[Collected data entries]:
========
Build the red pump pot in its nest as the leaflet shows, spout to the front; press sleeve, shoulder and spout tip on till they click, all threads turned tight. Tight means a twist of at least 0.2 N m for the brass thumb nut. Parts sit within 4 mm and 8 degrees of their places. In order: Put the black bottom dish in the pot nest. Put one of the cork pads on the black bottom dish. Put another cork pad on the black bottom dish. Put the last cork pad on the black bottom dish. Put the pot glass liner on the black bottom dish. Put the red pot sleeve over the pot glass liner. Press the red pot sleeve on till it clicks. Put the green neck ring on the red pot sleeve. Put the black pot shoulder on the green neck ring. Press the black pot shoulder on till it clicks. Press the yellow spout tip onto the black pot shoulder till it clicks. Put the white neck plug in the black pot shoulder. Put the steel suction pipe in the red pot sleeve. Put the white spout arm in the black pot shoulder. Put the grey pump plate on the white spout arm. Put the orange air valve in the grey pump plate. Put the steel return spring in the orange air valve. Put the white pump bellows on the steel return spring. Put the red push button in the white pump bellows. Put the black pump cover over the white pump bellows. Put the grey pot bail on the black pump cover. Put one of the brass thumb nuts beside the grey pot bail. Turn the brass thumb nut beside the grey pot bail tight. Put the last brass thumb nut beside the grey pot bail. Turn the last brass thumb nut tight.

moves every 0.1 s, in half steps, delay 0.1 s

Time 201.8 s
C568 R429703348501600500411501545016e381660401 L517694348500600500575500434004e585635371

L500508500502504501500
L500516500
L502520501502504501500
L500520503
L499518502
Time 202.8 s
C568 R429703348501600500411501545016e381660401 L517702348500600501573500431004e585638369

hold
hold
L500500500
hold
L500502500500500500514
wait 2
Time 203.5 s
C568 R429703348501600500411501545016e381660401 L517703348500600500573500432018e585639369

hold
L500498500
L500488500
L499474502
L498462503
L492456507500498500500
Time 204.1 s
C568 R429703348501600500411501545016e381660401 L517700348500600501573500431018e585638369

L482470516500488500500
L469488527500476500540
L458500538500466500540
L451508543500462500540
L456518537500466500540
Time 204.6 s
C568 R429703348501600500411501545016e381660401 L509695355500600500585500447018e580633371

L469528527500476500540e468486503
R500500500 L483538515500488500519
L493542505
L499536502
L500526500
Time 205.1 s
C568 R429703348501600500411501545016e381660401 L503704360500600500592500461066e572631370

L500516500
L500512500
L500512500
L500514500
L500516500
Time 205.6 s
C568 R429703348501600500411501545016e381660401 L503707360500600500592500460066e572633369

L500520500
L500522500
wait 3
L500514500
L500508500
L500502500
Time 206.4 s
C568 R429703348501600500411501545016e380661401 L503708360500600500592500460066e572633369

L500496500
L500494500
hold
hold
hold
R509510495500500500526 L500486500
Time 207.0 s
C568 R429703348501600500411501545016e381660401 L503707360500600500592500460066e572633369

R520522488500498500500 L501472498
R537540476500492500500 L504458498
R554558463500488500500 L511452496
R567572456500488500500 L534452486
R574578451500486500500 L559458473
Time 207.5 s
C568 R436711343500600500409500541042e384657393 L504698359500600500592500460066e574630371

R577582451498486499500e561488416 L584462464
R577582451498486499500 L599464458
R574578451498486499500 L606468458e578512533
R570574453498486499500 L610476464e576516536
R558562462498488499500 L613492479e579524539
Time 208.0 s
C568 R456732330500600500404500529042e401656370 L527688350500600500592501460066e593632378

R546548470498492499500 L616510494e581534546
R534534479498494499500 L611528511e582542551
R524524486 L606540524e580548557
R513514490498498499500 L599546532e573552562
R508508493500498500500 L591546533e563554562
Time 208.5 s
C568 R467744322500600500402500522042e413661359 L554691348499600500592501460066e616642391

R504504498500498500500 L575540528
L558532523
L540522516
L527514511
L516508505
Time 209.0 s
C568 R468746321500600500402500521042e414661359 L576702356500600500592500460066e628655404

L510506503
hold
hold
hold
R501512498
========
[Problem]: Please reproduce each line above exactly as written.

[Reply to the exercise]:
Build the red pump pot in its nest as the leaflet shows, spout to the front; press sleeve, shoulder and spout tip on till they click, all threads turned tight. Tight means a twist of at least 0.2 N m for the brass thumb nut. Parts sit within 4 mm and 8 degrees of their places. In order: Put the black bottom dish in the pot nest. Put one of the cork pads on the black bottom dish. Put another cork pad on the black bottom dish. Put the last cork pad on the black bottom dish. Put the pot glass liner on the black bottom dish. Put the red pot sleeve over the pot glass liner. Press the red pot sleeve on till it clicks. Put the green neck ring on the red pot sleeve. Put the black pot shoulder on the green neck ring. Press the black pot shoulder on till it clicks. Press the yellow spout tip onto the black pot shoulder till it clicks. Put the white neck plug in the black pot shoulder. Put the steel suction pipe in the red pot sleeve. Put the white spout arm in the black pot shoulder. Put the grey pump plate on the white spout arm. Put the orange air valve in the grey pump plate. Put the steel return spring in the orange air valve. Put the white pump bellows on the steel return spring. Put the red push button in the white pump bellows. Put the black pump cover over the white pump bellows. Put the grey pot bail on the black pump cover. Put one of the brass thumb nuts beside the grey pot bail. Turn the brass thumb nut beside the grey pot bail tight. Put the last brass thumb nut beside the grey pot bail. Turn the last brass thumb nut tight.

moves every 0.1 s, in half steps, delay 0.1 s

Time 201.8 s
C568 R429703348501600500411501545016e381660401 L517694348500600500575500434004e585635371

L500508500502504501500
L500516500
L502520501502504501500
L500520503
L499518502
Time 202.8 s
C568 R429703348501600500411501545016e381660401 L517702348500600501573500431004e585638369

hold
hold
L500500500
hold
L500502500500500500514
wait 2
Time 203.5 s
C568 R429703348501600500411501545016e381660401 L517703348500600500573500432018e585639369

hold
L500498500
L500488500
L499474502
L498462503
L492456507500498500500
Time 204.1 s
C568 R429703348501600500411501545016e381660401 L517700348500600501573500431018e585638369

L482470516500488500500
L469488527500476500540
L458500538500466500540
L451508543500462500540
L456518537500466500540
Time 204.6 s
C568 R429703348501600500411501545016e381660401 L509695355500600500585500447018e580633371

L469528527500476500540e468486503
R500500500 L483538515500488500519
L493542505
L499536502
L500526500
Time 205.1 s
C568 R429703348501600500411501545016e381660401 L503704360500600500592500461066e572631370

L500516500
L500512500
L500512500
L500514500
L500516500
Time 205.6 s
C568 R429703348501600500411501545016e381660401 L503707360500600500592500460066e572633369

L500520500
L500522500
wait 3
L500514500
L500508500
L500502500
Time 206.4 s
C568 R429703348501600500411501545016e380661401 L503708360500600500592500460066e572633369

L500496500
L500494500
hold
hold
hold
R509510495500500500526 L500486500
Time 207.0 s
C568 R429703348501600500411501545016e381660401 L503707360500600500592500460066e572633369

R520522488500498500500 L501472498
R537540476500492500500 L504458498
R554558463500488500500 L511452496
R567572456500488500500 L534452486
R574578451500486500500 L559458473
Time 207.5 s
C568 R436711343500600500409500541042e384657393 L504698359500600500592500460066e574630371

R577582451498486499500e561488416 L584462464
R577582451498486499500 L599464458
R574578451498486499500 L606468458e578512533
R570574453498486499500 L610476464e576516536
R558562462498488499500 L613492479e579524539
Time 208.0 s
C568 R456732330500600500404500529042e401656370 L527688350500600500592501460066e593632378

R546548470498492499500 L616510494e581534546
R534534479498494499500 L611528511e582542551
R524524486 L606540524e580548557
R513514490498498499500 L599546532e573552562
R508508493500498500500 L591546533e563554562
Time 208.5 s
C568 R467744322500600500402500522042e413661359 L554691348499600500592501460066e616642391

R504504498500498500500 L575540528
L558532523
L540522516
L527514511
L516508505
Time 209.0 s
C568 R468746321500600500402500521042e414661359 L576702356500600500592500460066e628655404

L510506503
hold
hold
hold
R501512498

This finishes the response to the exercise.